Kevin*, a 28-year-old FIRE devotee living in San Francisco, is among those who go to extreme lengths to cut down on monthly expenses.

A self-described “shitty coder” at a large cloud computing company, Kevin reels in a pretax salary of $165k per year — enough to afford him a “decent lifestyle” in one of the most expensive cities in America.

Instead, Kevin lives far below his means: 

  • He rents a shared room in a 5-bedroom house for $800 per month
  • He sleeps on an inflatable camping mat
  • He eats beans and rice 5 nights per week
  • He relegates himself to $20 per week for social activities
  • He uses his company’s gym to work out for free
  • He gets around the city on a bicycle or electric scooter

He also chronicles every purchase in an Excel spreadsheet: $3.47 for a pack of floss; $8.81 for a new bike tube; $14 for a Mother’s Day gift (“Mom gets I’m on a budget,” he says).

Here’s a breakdown of his typical expenses:

The Hustle

Over the past 4 years, Kevin has saved an average of 85% of his annual income, which he funnels into various investment accounts — a Vanguard VTSAX, an IRA, and a 401(k).

By saving ~$78k per year and averaging an 8% return, he’s accumulated $380k in savings — about half of his retirement goal.

“When I hit $800k, I’ll retire and I’ll relocate to a cheaper city — maybe Minneapolis — and just live on the interest,” he says. “Prince was born there, so it can’t be too bad.”

Like many FIRE followers, Kevin doesn’t plan to stop working once he’s “retired.” He wants to pursue his true passion (playing the cello), volunteer at an inner-city programming camp, and code pro bono for nonprofits.

“For most of us, the goal of financial independence isn’t to just check out and quit life,” he says. “We just want the freedom to work on what we choose. When you take money out of the equation, you can spend your time doing more important things for yourself and society.”

Why the rush?

Simeon*, a 25-year-old tech recruiter in Boston making $130k per year, saves 63% of her income by subsisting on $5 Little Caesars pizzas and shopping at Goodwill.

“I haven’t bought a new T-shirt since, like, college,” she says.

Like Kevin, Simeon plans to achieve financial independence by her mid-30s — but she’s driven by a deeper motive.

“My parents will probably never be able to retire,” she says. “My dad lost his job in the recession, and my mom is a social worker. I’ve seen them kind of struggle to get by all my life, and I think that stress is part of what makes me want to escape the traditional system.”

The Hustle

The extreme frugality of some FIRE millennials seems to driven, at least in part, by distrust in the economy.

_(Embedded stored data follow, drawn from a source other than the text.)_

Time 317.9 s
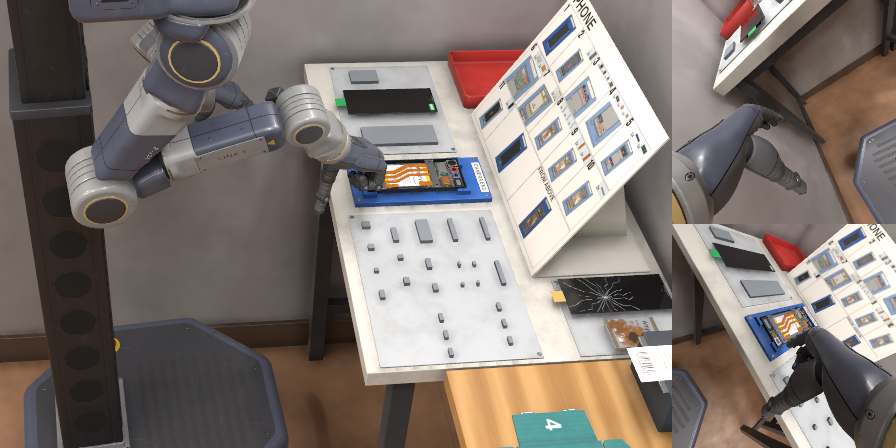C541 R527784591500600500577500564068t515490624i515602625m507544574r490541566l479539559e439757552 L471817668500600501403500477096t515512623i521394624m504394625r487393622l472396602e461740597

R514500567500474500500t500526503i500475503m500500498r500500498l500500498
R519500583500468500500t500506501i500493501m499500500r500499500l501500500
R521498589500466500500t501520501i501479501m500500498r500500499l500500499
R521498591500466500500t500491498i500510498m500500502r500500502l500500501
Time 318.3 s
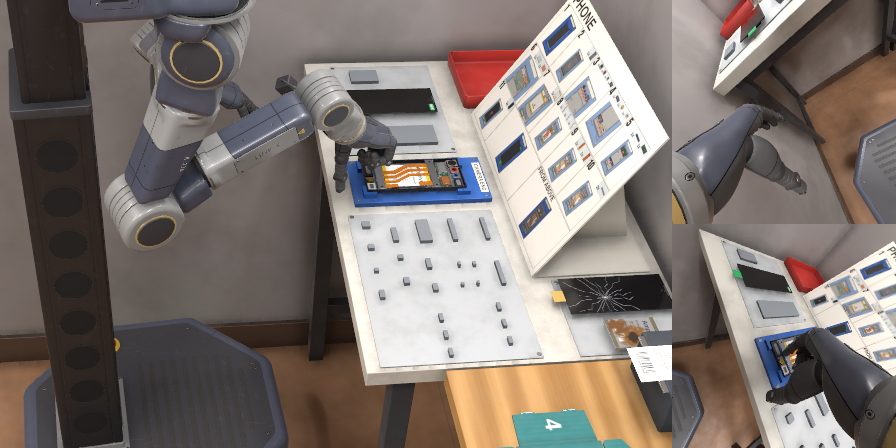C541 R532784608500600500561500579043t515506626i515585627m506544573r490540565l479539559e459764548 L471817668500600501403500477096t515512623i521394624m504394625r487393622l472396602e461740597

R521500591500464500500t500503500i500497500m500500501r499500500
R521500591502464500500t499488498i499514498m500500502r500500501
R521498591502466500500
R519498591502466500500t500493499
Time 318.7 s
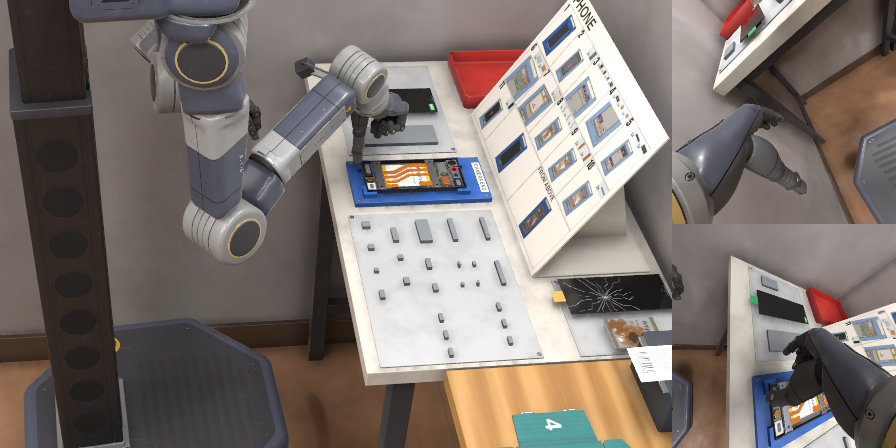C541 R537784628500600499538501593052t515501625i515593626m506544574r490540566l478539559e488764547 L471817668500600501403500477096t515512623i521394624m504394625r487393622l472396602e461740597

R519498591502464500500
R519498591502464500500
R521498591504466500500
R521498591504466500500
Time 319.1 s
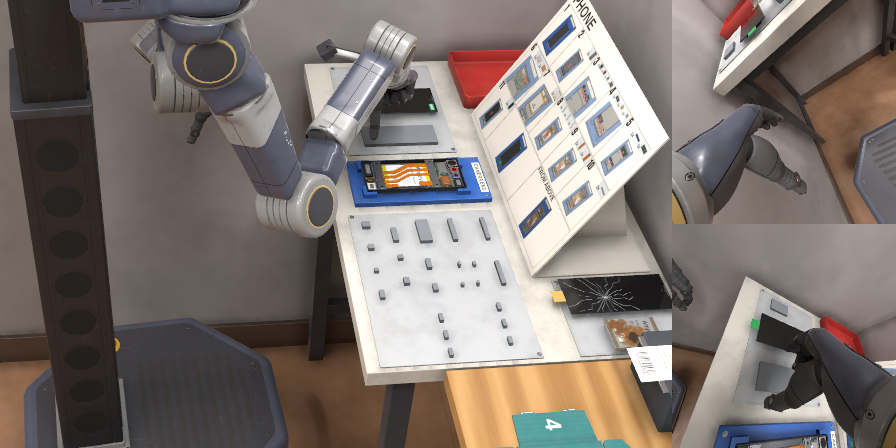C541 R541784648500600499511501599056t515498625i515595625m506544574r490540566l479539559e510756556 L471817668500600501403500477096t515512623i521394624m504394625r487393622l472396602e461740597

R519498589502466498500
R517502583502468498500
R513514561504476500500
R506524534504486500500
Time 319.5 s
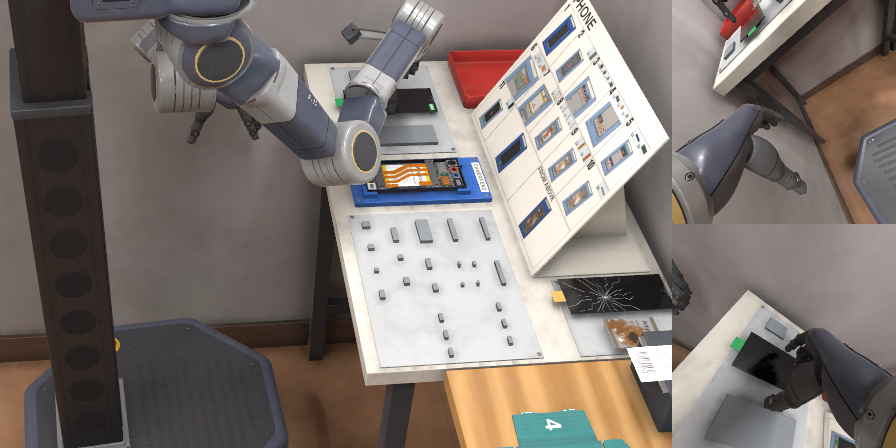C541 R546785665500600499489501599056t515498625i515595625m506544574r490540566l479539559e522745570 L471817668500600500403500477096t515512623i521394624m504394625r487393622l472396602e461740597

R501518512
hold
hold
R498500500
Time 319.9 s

Many in the movement were reared into a harsh job market in the wake of the 2008 financial crisis, and have since faced a pandemic, a daunting housing market, and mounting student debt crisis. 

All the while, they’ve been inundated with tales of impossibly young tech clairvoyants minting billions in their early 20s.

They want to escape the “shackles” of the traditional workplace and create economies of their own choosing, on their own time.

Freedom, more than security, is the golden goose.

Diana*, a 31-year-old engineer in Seattle, acknowledges that there are big roadblocks to achieving financial independence — getting an education, having kids, buying a home — and that adhering to a FIRE lifestyle requires a lot of give and take.

But for her, and many others, the sacrifices are worth it.

“You have to question the very core of what you want in life,” she says. “I choose freedom.”

* Some names in this story have been changed by request.